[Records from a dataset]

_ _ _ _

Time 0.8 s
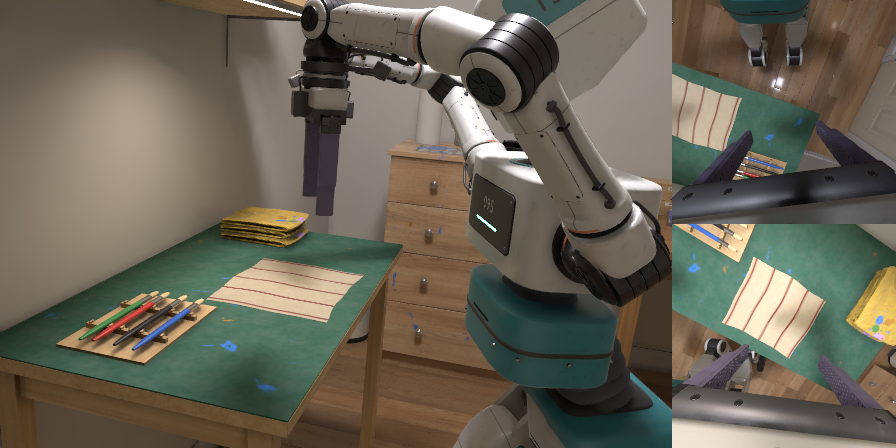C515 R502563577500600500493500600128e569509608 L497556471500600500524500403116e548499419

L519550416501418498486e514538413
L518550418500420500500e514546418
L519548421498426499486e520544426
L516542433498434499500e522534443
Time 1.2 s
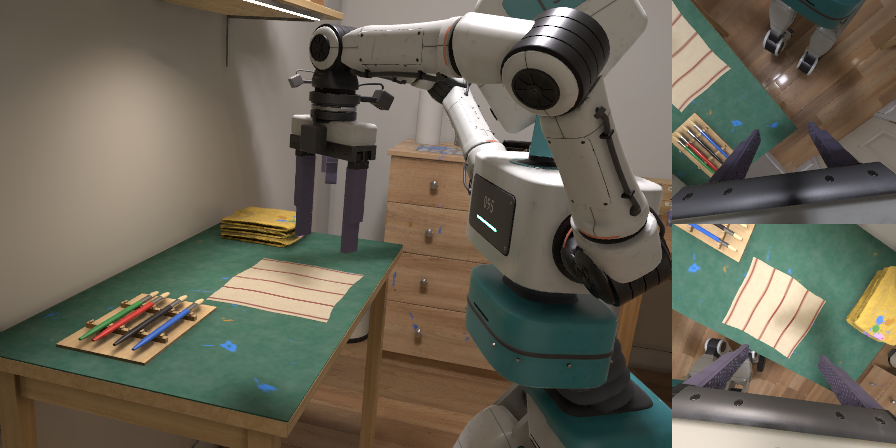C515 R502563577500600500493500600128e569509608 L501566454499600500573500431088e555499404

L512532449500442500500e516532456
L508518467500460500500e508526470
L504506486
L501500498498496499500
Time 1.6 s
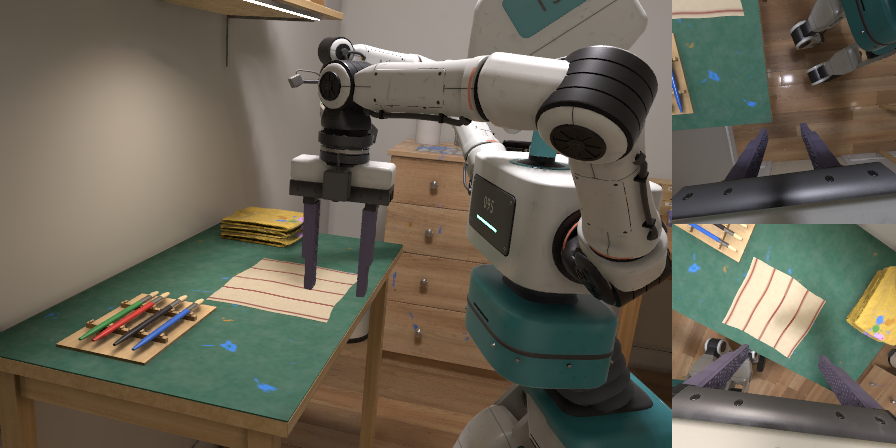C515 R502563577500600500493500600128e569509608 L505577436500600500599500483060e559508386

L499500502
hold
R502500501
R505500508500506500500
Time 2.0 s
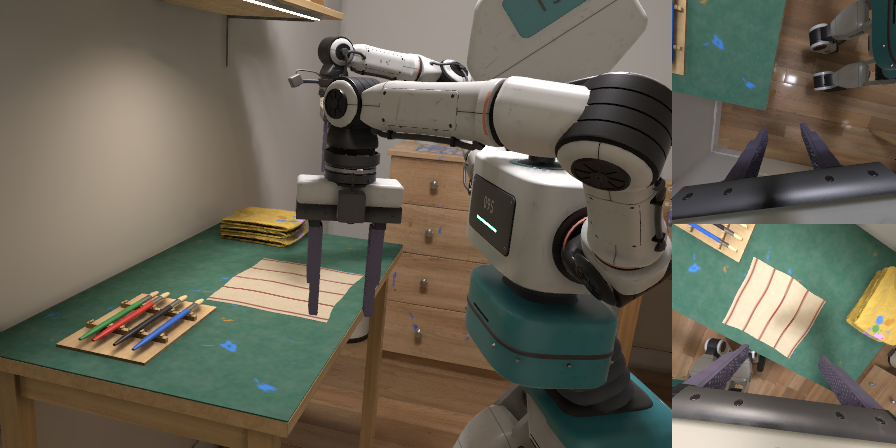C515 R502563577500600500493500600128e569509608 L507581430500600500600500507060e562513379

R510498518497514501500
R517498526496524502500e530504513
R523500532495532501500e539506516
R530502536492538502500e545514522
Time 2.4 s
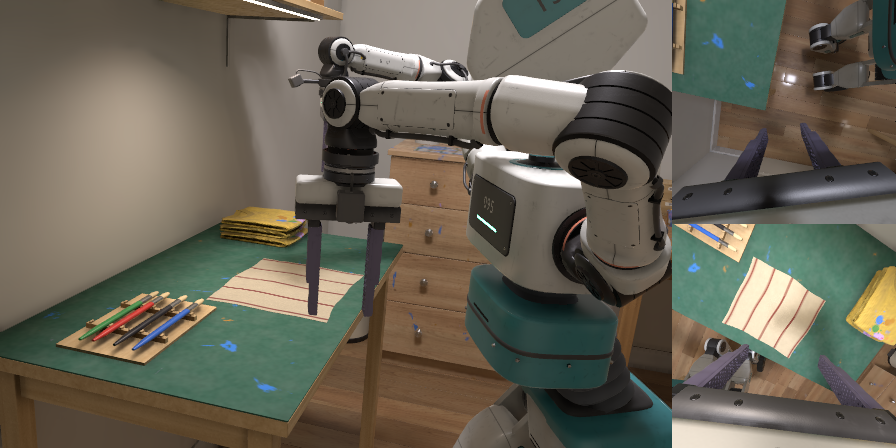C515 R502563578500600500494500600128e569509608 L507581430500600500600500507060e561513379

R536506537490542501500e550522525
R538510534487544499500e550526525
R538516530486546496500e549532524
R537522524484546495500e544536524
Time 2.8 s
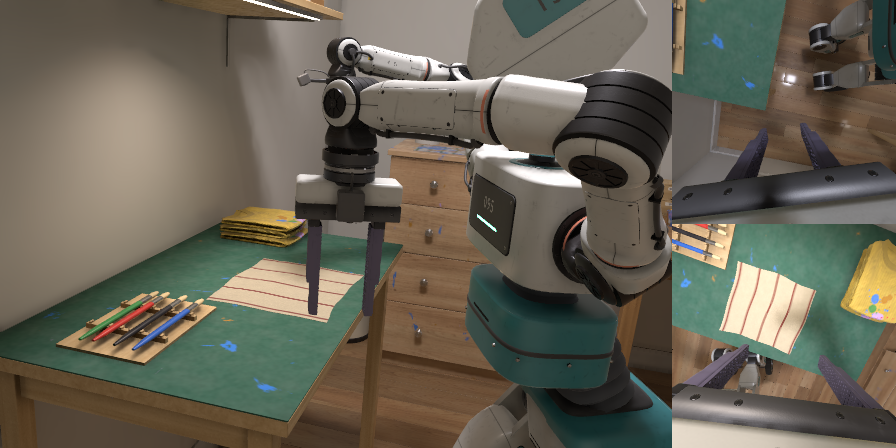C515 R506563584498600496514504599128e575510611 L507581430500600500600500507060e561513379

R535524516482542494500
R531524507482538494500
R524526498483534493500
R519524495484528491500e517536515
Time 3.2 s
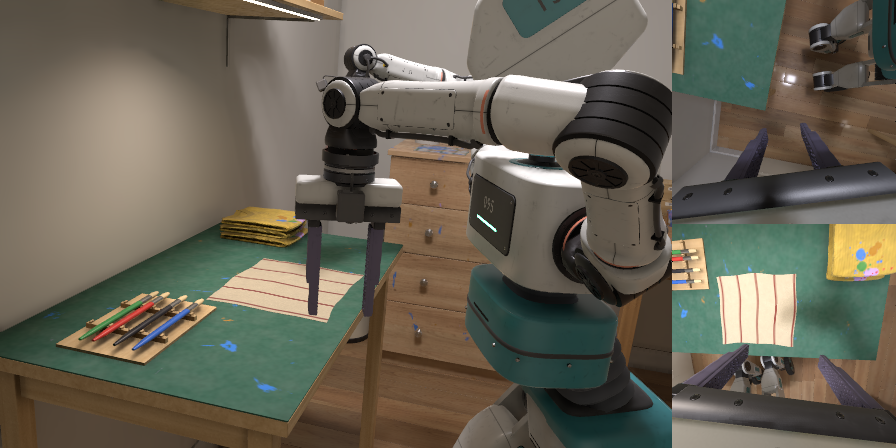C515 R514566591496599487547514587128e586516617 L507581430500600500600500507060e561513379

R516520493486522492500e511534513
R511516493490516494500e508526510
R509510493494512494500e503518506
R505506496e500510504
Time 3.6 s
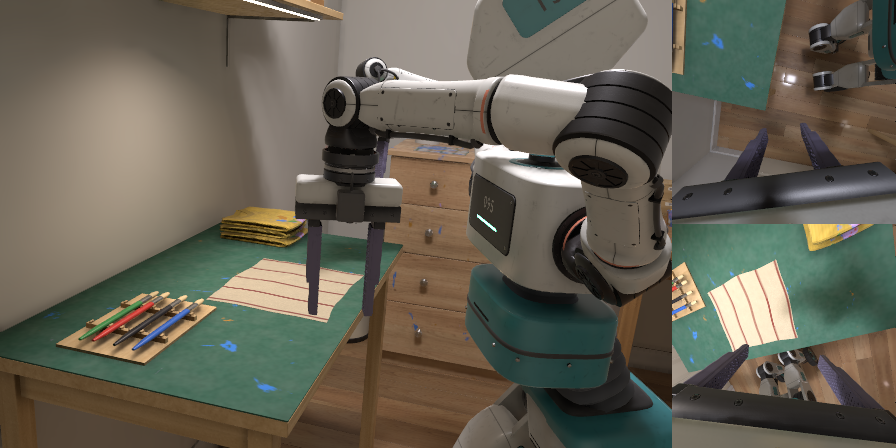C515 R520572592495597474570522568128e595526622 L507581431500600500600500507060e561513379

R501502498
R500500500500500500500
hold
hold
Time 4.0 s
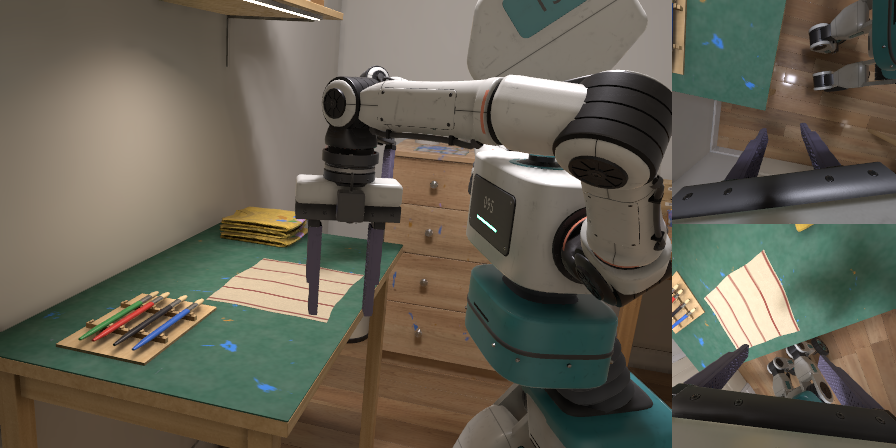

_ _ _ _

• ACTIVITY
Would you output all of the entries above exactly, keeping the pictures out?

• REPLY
Time 0.8 s
C515 R502563577500600500493500600128e569509608 L497556471500600500524500403116e548499419

L519550416501418498486e514538413
L518550418500420500500e514546418
L519548421498426499486e520544426
L516542433498434499500e522534443
Time 1.2 s
C515 R502563577500600500493500600128e569509608 L501566454499600500573500431088e555499404

L512532449500442500500e516532456
L508518467500460500500e508526470
L504506486
L501500498498496499500
Time 1.6 s
C515 R502563577500600500493500600128e569509608 L505577436500600500599500483060e559508386

L499500502
hold
R502500501
R505500508500506500500
Time 2.0 s
C515 R502563577500600500493500600128e569509608 L507581430500600500600500507060e562513379

R510498518497514501500
R517498526496524502500e530504513
R523500532495532501500e539506516
R530502536492538502500e545514522
Time 2.4 s
C515 R502563578500600500494500600128e569509608 L507581430500600500600500507060e561513379

R536506537490542501500e550522525
R538510534487544499500e550526525
R538516530486546496500e549532524
R537522524484546495500e544536524
Time 2.8 s
C515 R506563584498600496514504599128e575510611 L507581430500600500600500507060e561513379

R535524516482542494500
R531524507482538494500
R524526498483534493500
R519524495484528491500e517536515
Time 3.2 s
C515 R514566591496599487547514587128e586516617 L507581430500600500600500507060e561513379

R516520493486522492500e511534513
R511516493490516494500e508526510
R509510493494512494500e503518506
R505506496e500510504
Time 3.6 s
C515 R520572592495597474570522568128e595526622 L507581431500600500600500507060e561513379

R501502498
R500500500500500500500
hold
hold
Time 4.0 s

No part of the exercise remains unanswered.